Question 1: Economic Welfare Implications of a Proposed Policy

Economic welfare refers to the level of prosperity and standard of living of either an individual or a group of individuals in a society. The implications of a proposed policy on economic welfare can be analyzed using a supply and demand graph.

Step 1: Draw a basic supply and demand graph. The vertical axis represents price (P) and the horizontal axis represents quantity (Q). The upward sloping line is the supply curve (S) and the downward sloping line is the demand curve (D).

Step 2: Identify the initial equilibrium where the supply and demand curves intersect. This point represents the initial price (P1) and quantity (Q1).

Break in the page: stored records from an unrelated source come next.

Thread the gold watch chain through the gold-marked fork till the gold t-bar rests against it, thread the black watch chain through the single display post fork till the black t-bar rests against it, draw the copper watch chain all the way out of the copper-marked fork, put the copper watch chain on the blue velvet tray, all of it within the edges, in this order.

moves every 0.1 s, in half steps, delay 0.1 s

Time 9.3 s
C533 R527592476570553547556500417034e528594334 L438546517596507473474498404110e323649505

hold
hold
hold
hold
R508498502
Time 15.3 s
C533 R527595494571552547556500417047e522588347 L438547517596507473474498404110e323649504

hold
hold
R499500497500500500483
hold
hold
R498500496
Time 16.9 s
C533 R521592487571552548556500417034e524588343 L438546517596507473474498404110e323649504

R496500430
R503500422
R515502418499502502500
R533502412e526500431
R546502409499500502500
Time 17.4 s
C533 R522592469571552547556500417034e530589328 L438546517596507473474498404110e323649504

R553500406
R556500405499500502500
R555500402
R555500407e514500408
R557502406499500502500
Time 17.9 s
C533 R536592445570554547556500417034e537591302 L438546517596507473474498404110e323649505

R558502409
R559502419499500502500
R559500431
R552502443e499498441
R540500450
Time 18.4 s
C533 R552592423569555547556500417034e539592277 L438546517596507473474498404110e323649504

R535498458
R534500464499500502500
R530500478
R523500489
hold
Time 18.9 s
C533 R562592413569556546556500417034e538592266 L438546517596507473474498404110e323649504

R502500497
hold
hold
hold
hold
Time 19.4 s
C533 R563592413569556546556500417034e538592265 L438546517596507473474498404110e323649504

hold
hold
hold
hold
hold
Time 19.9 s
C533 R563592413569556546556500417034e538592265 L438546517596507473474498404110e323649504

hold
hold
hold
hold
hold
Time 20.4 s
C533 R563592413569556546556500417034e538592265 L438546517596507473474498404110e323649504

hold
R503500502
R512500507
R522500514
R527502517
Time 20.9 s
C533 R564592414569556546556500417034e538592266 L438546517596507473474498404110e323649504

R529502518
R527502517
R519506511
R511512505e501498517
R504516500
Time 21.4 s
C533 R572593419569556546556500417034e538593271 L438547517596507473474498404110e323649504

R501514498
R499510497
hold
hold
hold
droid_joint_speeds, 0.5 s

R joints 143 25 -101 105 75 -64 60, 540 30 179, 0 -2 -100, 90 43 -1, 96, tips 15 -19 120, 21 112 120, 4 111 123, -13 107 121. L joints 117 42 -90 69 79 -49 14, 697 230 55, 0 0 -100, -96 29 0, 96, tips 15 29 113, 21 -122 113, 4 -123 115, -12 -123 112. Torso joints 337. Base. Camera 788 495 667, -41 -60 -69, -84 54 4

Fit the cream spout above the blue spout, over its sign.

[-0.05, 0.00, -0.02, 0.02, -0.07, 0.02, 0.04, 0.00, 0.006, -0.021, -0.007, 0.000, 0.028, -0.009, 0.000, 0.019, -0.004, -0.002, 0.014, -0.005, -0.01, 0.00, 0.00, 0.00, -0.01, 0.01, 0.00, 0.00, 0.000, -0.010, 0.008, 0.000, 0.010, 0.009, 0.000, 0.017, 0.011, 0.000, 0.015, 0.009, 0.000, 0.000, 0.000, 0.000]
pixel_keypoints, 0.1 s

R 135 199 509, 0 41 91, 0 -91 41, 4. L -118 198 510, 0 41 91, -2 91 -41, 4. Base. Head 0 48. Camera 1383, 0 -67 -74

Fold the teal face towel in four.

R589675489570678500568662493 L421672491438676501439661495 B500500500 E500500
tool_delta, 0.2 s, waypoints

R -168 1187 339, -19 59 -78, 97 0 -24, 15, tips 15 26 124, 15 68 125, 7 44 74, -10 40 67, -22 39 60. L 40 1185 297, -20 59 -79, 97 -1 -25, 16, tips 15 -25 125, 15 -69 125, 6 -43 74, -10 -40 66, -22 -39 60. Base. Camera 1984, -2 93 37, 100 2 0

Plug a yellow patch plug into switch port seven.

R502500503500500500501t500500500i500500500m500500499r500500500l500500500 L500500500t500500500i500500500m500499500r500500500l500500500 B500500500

Step 3: Illustrate the impact of the policy. For example, if the policy is a tax on a good, this would shift the supply curve upwards. If the policy is a subsidy, this would shift the supply curve downwards.

Step 4: Identify the new equilibrium and compare it to the initial equilibrium. The change in price and quantity will illustrate the impact of the policy on economic welfare.

Step 5: Discuss the implications. For example, a tax might lead to a decrease in economic welfare as consumers pay more and consume less. A subsidy might increase economic welfare by making goods more affordable and increasing consumption.

Question 3: Efficiency in Exchange with an Edgeworth Box Diagram

Efficiency in exchange is achieved in an economy when no individual can be made better off without making someone else worse off. This can be illustrated using an Edgeworth Box diagram.

Step 1: Draw an Edgeworth Box. The height of the box represents the total amount of one good and the width represents the total amount of another good.

Step 2: Plot the initial endowments of the two individuals in the box.

Step 3: Draw indifference curves for each individual. These curves represent combinations of the two goods that the individual considers equally preferable.

Step 4: Identify the contract curve. This is the set of points where the indifference curves of the two individuals are tangent. It represents all the efficient allocations of the goods.

Step 5: Efficiency in exchange is achieved at any point on the contract curve. At these points, no individual can be made better off without making the other individual worse off.